Search This Blog

Tuesday 6 October 2009

Phishermen's Blues...



Most people will remember the news that came out this week about how a fake Microsoft Hotmail page was replicated and 10,000 email passwords were stolen in some kind of elaborate phishing scam and 10,000 email passwords from other web email provider's customers were also affected e.g. Gmail and Yahoo. Apparently up to 21 million email users could be affected by this.

I saw this article in The Bangkok Post today. It says that the next global war (and this time I don't mean the "global war on terror" so happily espoused by George Bush and his cronies!) will not be fought on a battlefield but in cyberspace! Wahoo!

According to the article, at the ITU's Telecom World 2009 fair in Geneva people are queuing up to cast all kinds of negative predictions about what will happen with cyber attacks in the not too distant future. According to Hamadoun Toure, the secretary-general of the International Telecommunications Union, "Loss of vital networks would quickly cripple any nation, and none is immune to cyber attack."

This seems a little dramatic to put it on a par with world wars and give us a Doomsday scenario e.g. call it the next WW3? However they do at least provide some evidence for their assertions. For a start, they highlight the absolute dependence on technology for all developed as well as developing countries to the point were any disruption of business and services is vital and will result in calamities not to mention huge loss in revenues.
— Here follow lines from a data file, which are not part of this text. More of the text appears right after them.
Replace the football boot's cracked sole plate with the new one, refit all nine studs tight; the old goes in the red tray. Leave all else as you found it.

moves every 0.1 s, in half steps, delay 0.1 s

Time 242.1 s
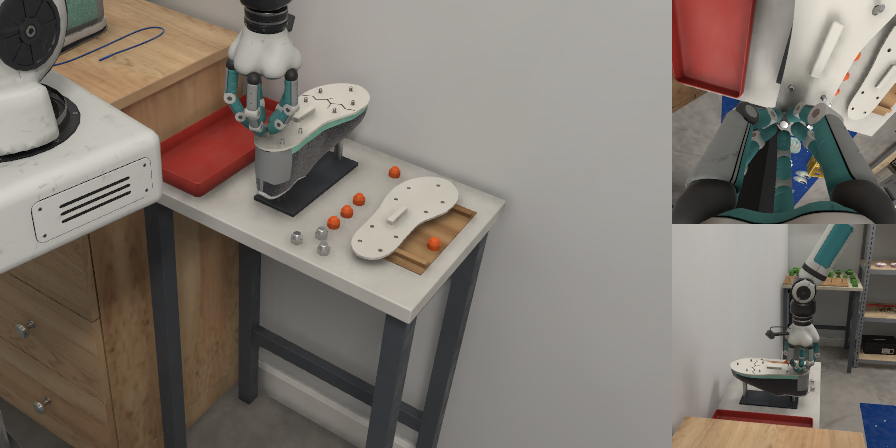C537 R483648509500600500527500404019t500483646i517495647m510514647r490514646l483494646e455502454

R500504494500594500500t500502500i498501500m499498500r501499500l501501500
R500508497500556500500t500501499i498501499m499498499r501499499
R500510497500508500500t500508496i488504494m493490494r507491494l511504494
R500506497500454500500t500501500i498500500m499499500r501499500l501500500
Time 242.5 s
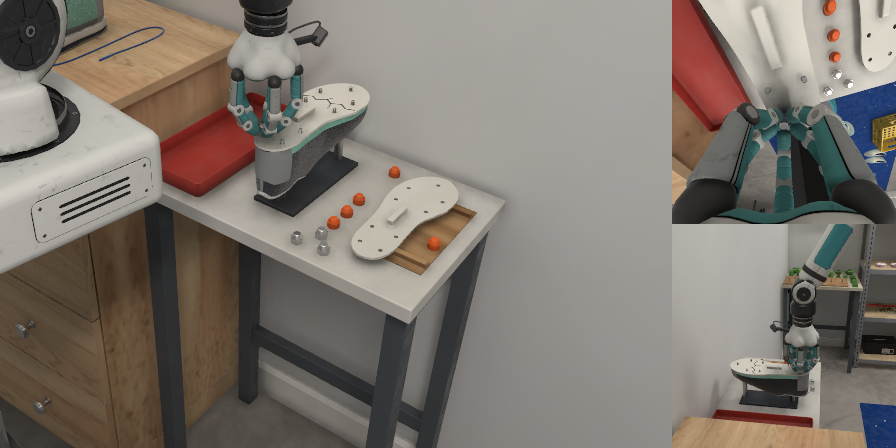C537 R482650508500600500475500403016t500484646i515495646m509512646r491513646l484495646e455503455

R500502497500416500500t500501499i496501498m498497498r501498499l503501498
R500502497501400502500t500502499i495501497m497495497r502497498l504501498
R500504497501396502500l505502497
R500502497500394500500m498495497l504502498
According to Hamadoun Toure, many countries have become "critically dependent" on technology for commerce, finance, health care, emergency services and food distribution, so any disruption will affect some or all of these and in major ways. Because of these reports, many countries are hiring additional experts in this field of cyber attacks. IN the USA, they are hiring 1,000 extra security experts. US Secretary for Homeland Security Janet Napolitano said Thursday that she has been given the go ahead to hire up to 1,000 cybersecurity experts to improve the United States' defenses against cyber threats. In S. Korea they have gone a lot further and are hiring 3,000 such experts what they are calling "cyber sheriffs". Why? "to protect businesses after a spate of attacks on state and private websites."



Many people believe that the main reason for the ease with which cyber atttacks can be launched is because of software protocols that have changed little since the 1980s when a lot of software rules were established.
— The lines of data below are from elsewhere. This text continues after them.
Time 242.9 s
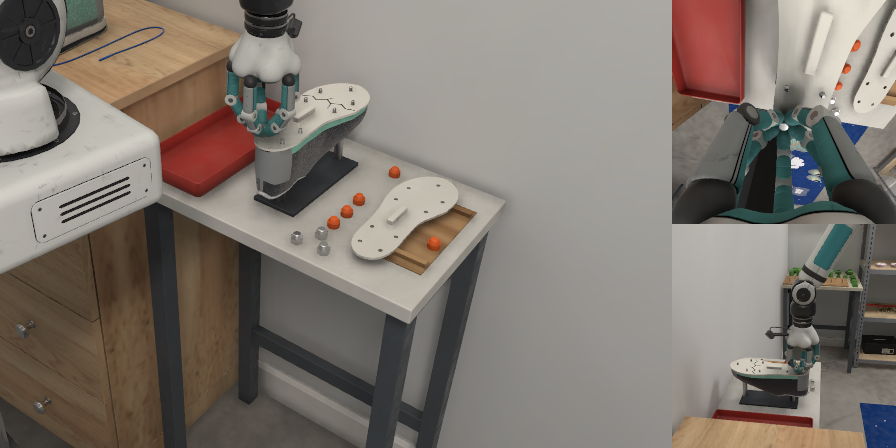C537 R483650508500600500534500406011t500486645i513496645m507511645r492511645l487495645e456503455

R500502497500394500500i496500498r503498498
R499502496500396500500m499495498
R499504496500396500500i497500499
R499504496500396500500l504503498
"Experts say that a major problem is that the current software and web infrastructure has the same weaknesses as those produced two decades ago."
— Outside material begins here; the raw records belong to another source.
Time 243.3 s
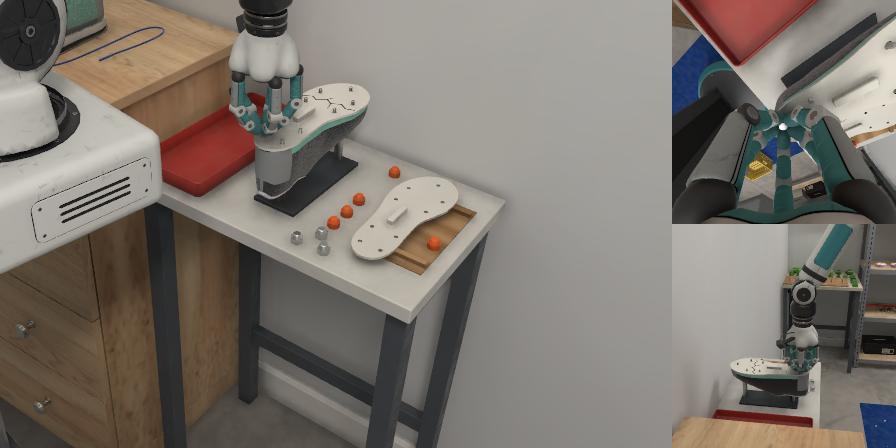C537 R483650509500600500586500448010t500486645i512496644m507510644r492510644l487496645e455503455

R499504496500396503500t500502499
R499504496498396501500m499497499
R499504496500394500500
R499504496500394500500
According to Cristine Hoepers, general manager at Brazilian National Computer Emergency Response Team,"The real problem is that we're putting on the market software that is as vulnerable as it was 20 years ago."

She suggest that if we want to seriously tackle the problem we need to educate ICT students at university level to be aware of these limitations on current software and help them design new ways that will help protect the security of future software based systems.

Somehow, I think this seems all a little bit too easy to eradicate such a global problem. In the same way that criminals have always been one step behind new security measure for forging banknotes, or laundering money, or breaking security codes using technology to get password, so the new crop of cyber attackers will be just one step behind and when as in the case of Microsoft above, they take their eye off the ball for a brief period, the cyber attackers will strike.

Do you feel any safer with your online bank account now after reading this? I certainly don't!